Key quantitative outcomes reported in the original study include:

• The cumulative irreversible stress during the initial cycles was roughly two times larger than the reversible stress component caused by lithiation/delithiation strains.

• After the first few cycles (≈2–20 half cycles), the irreversible stress magnitude declines substantially and the stress response approaches full reversibility.
  These values indicate that the mechanical impact of early SEI formation is both large and primarily confined to a near-surface region of the graphite electrodes.

8. Practical Implications For electrode Design and Testing Protocols

For engineers and scientists testing graphite electrodes or developing negative electrodes for lithium-metal systems, the results suggest several practice-oriented recommendations:

• Measure in-situ stress during the first cycles.
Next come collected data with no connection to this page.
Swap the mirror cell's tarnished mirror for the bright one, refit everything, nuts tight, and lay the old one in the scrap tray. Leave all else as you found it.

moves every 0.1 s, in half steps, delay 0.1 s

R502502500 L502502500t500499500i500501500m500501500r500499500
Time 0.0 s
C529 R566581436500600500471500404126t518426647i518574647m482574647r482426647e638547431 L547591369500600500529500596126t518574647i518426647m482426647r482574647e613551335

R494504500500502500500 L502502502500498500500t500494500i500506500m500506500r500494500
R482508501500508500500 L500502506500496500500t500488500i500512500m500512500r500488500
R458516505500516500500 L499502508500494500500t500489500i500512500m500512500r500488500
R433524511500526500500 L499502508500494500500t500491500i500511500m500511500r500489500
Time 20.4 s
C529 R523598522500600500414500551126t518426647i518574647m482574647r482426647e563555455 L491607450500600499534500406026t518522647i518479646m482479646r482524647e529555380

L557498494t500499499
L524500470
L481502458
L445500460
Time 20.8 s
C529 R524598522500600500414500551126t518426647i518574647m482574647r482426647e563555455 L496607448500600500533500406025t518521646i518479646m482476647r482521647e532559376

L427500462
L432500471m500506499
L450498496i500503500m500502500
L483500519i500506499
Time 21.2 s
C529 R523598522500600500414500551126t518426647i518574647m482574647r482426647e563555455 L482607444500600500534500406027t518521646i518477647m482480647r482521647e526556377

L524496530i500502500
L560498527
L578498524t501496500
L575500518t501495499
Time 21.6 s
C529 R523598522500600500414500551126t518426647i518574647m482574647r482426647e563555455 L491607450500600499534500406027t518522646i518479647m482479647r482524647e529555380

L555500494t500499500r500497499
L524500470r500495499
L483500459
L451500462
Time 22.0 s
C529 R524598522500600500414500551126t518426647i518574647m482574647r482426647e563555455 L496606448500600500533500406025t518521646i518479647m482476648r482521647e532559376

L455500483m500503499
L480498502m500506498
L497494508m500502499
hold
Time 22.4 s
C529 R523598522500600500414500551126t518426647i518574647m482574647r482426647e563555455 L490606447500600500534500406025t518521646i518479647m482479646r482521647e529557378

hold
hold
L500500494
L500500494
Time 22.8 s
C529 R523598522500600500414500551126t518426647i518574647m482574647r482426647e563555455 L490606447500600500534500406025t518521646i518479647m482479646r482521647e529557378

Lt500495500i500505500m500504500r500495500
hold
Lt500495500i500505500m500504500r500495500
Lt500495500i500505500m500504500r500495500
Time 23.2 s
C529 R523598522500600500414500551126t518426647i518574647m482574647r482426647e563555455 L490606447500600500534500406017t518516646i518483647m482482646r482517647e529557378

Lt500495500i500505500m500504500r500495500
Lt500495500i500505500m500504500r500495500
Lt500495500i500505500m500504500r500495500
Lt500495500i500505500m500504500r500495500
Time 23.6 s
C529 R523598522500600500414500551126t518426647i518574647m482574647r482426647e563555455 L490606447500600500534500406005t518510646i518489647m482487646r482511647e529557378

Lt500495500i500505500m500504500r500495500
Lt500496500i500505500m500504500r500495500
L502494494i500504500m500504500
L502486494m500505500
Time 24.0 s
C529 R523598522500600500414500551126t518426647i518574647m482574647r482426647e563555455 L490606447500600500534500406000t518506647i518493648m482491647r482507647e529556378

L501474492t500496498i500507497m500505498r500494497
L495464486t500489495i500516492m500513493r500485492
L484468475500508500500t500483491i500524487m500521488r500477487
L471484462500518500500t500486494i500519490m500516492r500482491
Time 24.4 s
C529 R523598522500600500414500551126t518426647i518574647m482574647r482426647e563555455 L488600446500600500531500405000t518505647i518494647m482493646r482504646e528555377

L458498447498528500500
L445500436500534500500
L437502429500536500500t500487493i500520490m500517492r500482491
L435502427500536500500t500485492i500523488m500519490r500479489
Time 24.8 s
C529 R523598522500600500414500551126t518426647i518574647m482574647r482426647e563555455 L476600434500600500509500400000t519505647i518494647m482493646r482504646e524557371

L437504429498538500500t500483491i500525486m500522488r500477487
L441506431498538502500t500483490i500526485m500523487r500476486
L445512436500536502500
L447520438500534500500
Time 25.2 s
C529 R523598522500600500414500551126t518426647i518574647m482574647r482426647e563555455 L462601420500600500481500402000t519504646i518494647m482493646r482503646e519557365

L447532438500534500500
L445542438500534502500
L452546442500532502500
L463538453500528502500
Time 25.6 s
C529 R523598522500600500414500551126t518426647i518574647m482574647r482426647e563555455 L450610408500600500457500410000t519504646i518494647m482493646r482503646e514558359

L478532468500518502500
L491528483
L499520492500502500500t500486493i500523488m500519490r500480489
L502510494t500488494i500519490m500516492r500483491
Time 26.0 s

Early irreversible stress is a sensitive proxy for SEI formation and solvent-co-intercalation risk.

• Consider ultrathin surface coatings (e.g., ALD Al₂O₃) to separate SEI-related surface mechanics from bulk intercalation mechanics during diagnosis.

• When scaling from thin films to composite electrodes, recognize that surface processes (SEI, binder/solvent interactions) can dominate early mechanical degradation even when the active layer is relatively thin.
  These steps help translate mechanistic lab findings into actionable design and qualification criteria for practical electrodes.

9. Summary

This in-situ optical curvature study demonstrates that the largest mechanical penalty for thin-film graphite electrodes occurs during the earliest cycles and originates from near-surface chemical processes—primarily SEI formation and any solvent-assisted co-intercalation. After the initial conditioning cycles, the mechanical response becomes largely reversible. These insights inform both fundamental interfacial studies and practical electrode engineering for graphite electrodes in lithium-ion and lithium-metal testing platforms.

10. References

Mukhopadhyay A, Tokranov A, Xiao X, et al. Stress development due to surface processes in graphite electrodes for Li-ion batteries: A first report[J]. Electrochimica Acta, 2012, 66(none):28-37.